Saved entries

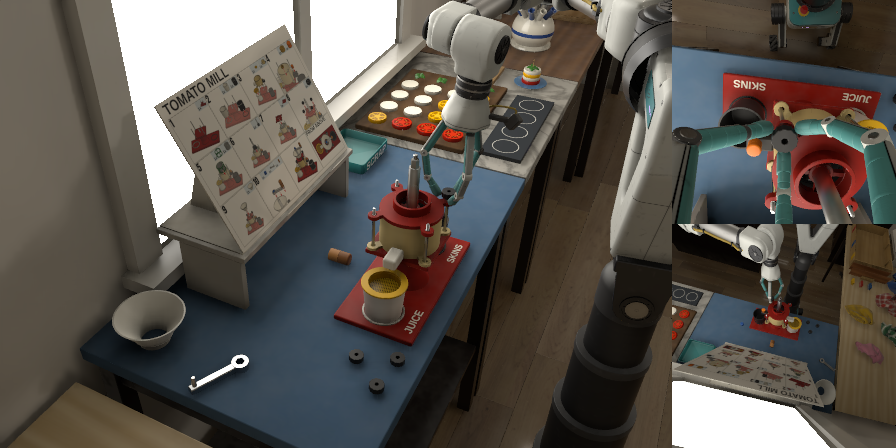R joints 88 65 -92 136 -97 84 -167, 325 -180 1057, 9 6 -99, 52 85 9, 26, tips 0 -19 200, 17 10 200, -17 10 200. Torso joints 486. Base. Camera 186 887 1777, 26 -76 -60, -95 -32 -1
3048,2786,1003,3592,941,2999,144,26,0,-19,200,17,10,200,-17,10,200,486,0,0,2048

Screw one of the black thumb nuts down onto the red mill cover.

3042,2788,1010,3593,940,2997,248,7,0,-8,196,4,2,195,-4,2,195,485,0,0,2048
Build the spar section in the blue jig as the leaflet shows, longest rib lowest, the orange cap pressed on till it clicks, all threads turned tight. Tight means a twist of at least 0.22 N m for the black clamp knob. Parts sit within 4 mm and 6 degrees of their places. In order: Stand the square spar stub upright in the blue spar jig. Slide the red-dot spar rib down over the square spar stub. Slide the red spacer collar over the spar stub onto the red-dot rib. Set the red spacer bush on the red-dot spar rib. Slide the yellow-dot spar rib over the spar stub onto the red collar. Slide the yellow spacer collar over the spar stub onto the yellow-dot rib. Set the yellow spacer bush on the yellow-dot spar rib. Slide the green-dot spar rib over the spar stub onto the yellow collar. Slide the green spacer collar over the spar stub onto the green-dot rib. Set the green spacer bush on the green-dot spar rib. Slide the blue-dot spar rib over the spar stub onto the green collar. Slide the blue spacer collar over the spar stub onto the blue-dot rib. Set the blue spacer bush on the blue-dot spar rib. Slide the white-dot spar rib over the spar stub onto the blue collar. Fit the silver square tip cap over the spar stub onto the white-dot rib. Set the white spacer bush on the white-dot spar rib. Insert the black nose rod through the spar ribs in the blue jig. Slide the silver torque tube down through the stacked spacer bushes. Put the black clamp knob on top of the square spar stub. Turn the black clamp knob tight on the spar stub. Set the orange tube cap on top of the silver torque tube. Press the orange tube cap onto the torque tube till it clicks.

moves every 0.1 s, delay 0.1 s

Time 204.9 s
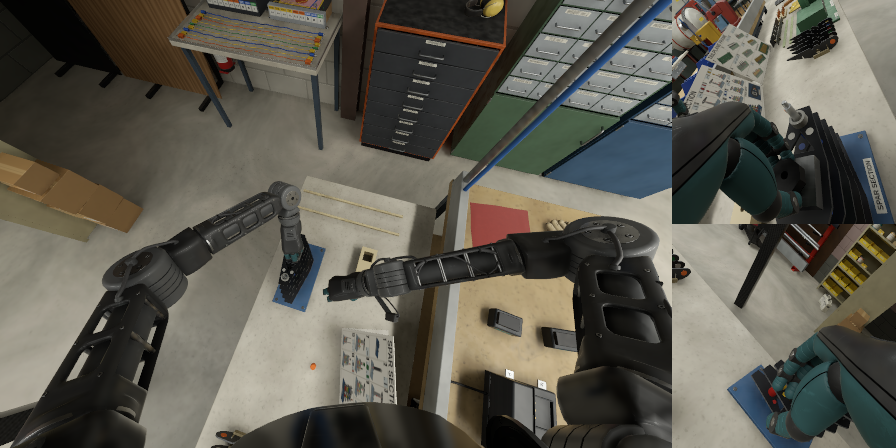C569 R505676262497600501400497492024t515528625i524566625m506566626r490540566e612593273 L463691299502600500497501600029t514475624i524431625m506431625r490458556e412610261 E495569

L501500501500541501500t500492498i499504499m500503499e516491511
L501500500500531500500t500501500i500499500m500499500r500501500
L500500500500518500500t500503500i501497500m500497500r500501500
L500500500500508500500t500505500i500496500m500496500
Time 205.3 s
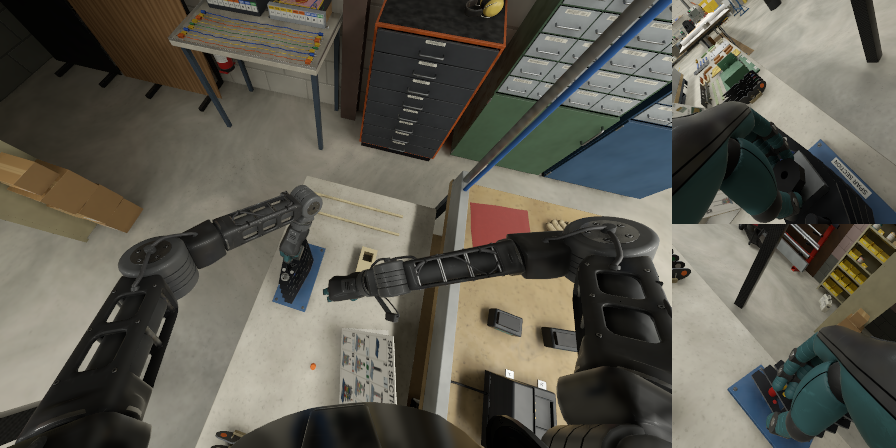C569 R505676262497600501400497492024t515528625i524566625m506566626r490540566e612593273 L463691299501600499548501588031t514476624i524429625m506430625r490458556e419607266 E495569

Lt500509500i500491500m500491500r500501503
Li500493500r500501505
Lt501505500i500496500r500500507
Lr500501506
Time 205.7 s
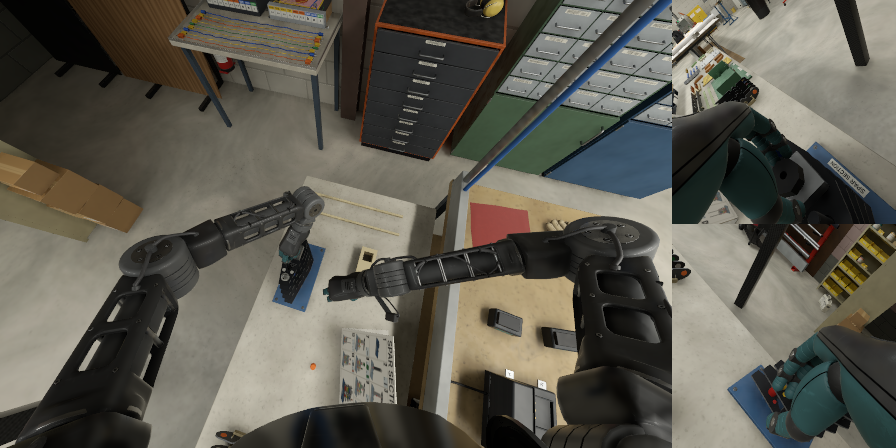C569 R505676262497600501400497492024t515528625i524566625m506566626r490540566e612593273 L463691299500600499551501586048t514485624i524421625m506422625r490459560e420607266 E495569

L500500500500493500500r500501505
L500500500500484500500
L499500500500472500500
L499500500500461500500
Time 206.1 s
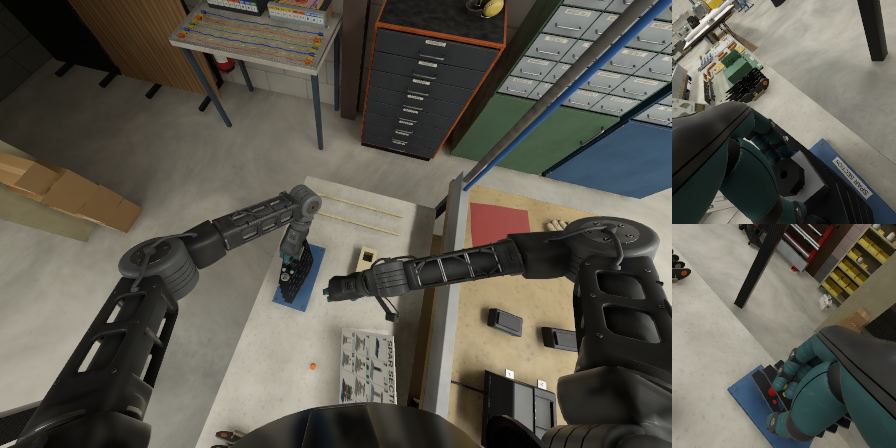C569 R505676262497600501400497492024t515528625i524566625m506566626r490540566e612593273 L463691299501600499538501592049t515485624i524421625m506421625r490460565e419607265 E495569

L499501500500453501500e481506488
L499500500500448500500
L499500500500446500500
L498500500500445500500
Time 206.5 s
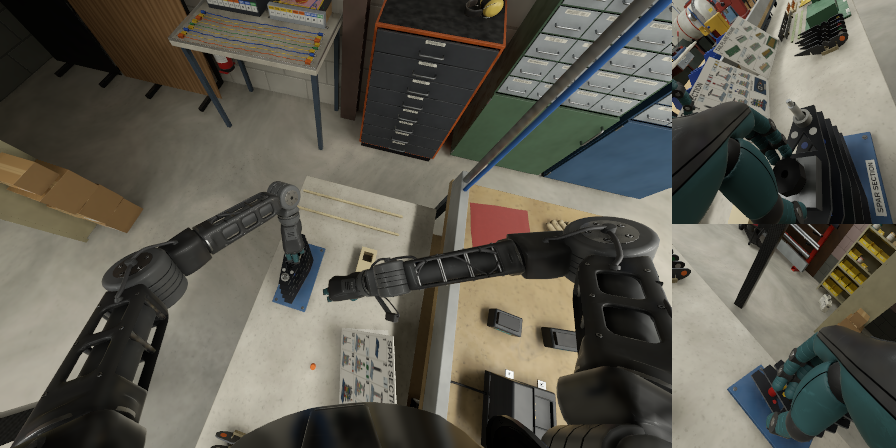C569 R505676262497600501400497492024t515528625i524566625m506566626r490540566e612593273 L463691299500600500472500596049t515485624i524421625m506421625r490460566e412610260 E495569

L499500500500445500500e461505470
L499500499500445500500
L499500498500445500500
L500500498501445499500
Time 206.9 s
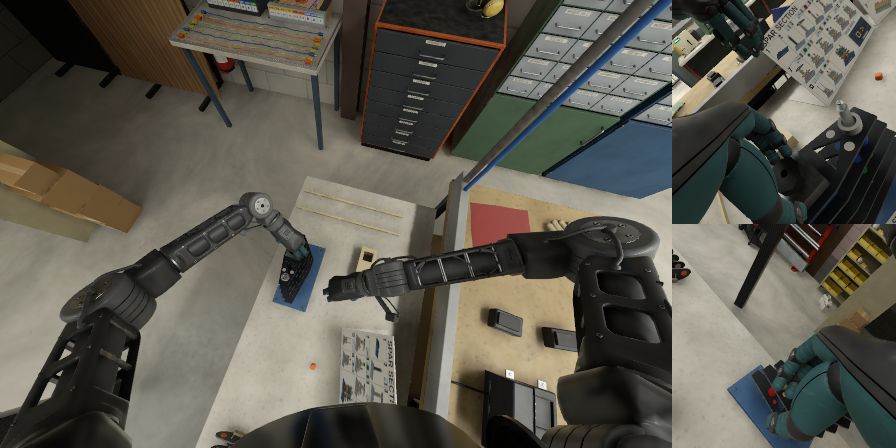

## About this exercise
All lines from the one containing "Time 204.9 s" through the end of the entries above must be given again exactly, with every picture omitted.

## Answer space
Time 204.9 s
C569 R505676262497600501400497492024t515528625i524566625m506566626r490540566e612593273 L463691299502600500497501600029t514475624i524431625m506431625r490458556e412610261 E495569

L501500501500541501500t500492498i499504499m500503499e516491511
L501500500500531500500t500501500i500499500m500499500r500501500
L500500500500518500500t500503500i501497500m500497500r500501500
L500500500500508500500t500505500i500496500m500496500
Time 205.3 s
C569 R505676262497600501400497492024t515528625i524566625m506566626r490540566e612593273 L463691299501600499548501588031t514476624i524429625m506430625r490458556e419607266 E495569

Lt500509500i500491500m500491500r500501503
Li500493500r500501505
Lt501505500i500496500r500500507
Lr500501506
Time 205.7 s
C569 R505676262497600501400497492024t515528625i524566625m506566626r490540566e612593273 L463691299500600499551501586048t514485624i524421625m506422625r490459560e420607266 E495569

L500500500500493500500r500501505
L500500500500484500500
L499500500500472500500
L499500500500461500500
Time 206.1 s
C569 R505676262497600501400497492024t515528625i524566625m506566626r490540566e612593273 L463691299501600499538501592049t515485624i524421625m506421625r490460565e419607265 E495569

L499501500500453501500e481506488
L499500500500448500500
L499500500500446500500
L498500500500445500500
Time 206.5 s
C569 R505676262497600501400497492024t515528625i524566625m506566626r490540566e612593273 L463691299500600500472500596049t515485624i524421625m506421625r490460566e412610260 E495569

L499500500500445500500e461505470
L499500499500445500500
L499500498500445500500
L500500498501445499500
Time 206.9 s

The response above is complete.